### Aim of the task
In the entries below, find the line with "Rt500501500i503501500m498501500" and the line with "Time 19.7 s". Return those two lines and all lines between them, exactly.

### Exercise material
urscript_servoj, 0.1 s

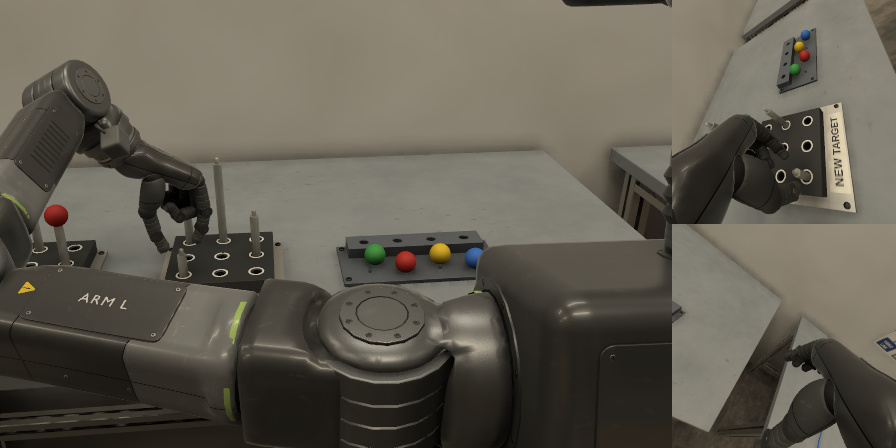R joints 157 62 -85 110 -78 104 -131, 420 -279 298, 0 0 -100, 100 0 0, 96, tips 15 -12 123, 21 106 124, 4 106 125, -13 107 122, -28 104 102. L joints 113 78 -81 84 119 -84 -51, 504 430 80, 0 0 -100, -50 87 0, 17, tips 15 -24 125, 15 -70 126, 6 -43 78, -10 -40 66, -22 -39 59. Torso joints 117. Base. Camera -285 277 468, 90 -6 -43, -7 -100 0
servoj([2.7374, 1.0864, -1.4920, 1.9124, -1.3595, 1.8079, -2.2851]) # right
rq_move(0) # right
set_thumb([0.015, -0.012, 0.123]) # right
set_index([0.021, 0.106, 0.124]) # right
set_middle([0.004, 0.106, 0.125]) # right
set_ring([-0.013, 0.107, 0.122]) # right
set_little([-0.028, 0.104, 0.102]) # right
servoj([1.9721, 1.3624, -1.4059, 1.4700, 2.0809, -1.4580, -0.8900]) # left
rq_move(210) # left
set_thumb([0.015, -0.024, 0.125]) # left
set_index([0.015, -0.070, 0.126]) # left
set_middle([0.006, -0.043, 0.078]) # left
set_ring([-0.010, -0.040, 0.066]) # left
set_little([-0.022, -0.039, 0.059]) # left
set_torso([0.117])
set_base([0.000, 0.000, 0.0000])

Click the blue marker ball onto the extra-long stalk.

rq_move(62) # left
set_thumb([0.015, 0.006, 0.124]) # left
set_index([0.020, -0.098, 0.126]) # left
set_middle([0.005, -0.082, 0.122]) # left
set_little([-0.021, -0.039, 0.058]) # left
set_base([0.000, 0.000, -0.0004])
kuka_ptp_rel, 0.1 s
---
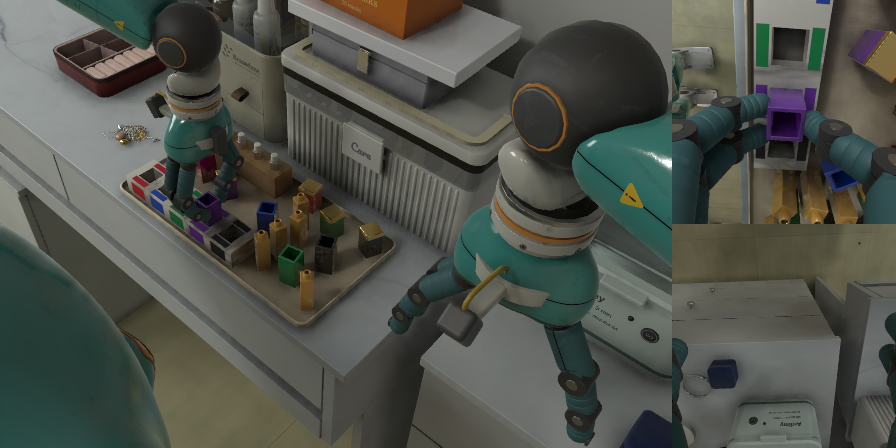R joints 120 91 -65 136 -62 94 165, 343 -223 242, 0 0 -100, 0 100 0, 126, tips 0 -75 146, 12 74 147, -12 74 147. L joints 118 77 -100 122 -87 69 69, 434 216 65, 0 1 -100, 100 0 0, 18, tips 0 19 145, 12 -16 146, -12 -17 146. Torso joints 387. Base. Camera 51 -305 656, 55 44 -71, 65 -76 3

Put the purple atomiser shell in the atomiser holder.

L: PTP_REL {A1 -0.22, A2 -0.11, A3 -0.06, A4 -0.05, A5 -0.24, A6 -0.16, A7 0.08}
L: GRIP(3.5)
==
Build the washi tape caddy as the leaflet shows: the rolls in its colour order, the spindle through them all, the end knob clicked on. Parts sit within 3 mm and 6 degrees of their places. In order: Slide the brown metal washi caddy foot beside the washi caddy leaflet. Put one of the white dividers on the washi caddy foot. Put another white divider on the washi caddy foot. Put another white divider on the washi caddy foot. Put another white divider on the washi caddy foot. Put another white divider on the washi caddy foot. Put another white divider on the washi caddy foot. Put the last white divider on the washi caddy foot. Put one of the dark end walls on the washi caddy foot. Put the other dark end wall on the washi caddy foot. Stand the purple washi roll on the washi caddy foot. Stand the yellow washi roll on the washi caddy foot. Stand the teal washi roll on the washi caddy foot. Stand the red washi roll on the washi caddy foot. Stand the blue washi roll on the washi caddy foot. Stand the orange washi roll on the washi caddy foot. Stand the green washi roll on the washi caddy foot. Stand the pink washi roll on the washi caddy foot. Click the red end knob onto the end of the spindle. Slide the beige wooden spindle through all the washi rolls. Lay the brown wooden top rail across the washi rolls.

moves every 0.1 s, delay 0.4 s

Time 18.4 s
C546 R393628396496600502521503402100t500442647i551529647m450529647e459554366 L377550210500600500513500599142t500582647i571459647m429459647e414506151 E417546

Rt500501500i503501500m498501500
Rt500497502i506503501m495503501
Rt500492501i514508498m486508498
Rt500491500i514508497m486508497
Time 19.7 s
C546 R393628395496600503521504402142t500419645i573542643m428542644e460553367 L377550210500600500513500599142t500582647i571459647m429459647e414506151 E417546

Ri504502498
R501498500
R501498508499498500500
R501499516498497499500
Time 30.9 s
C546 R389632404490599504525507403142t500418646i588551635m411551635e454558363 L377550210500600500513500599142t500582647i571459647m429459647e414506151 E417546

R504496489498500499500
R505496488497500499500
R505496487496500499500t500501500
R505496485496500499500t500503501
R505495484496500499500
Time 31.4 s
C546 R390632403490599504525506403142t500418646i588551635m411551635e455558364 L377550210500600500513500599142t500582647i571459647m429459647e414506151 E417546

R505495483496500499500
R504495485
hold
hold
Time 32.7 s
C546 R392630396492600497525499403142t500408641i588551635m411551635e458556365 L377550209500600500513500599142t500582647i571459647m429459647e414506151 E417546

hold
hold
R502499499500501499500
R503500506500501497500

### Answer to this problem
Rt500501500i503501500m498501500
Rt500497502i506503501m495503501
Rt500492501i514508498m486508498
Rt500491500i514508497m486508497
Time 19.7 s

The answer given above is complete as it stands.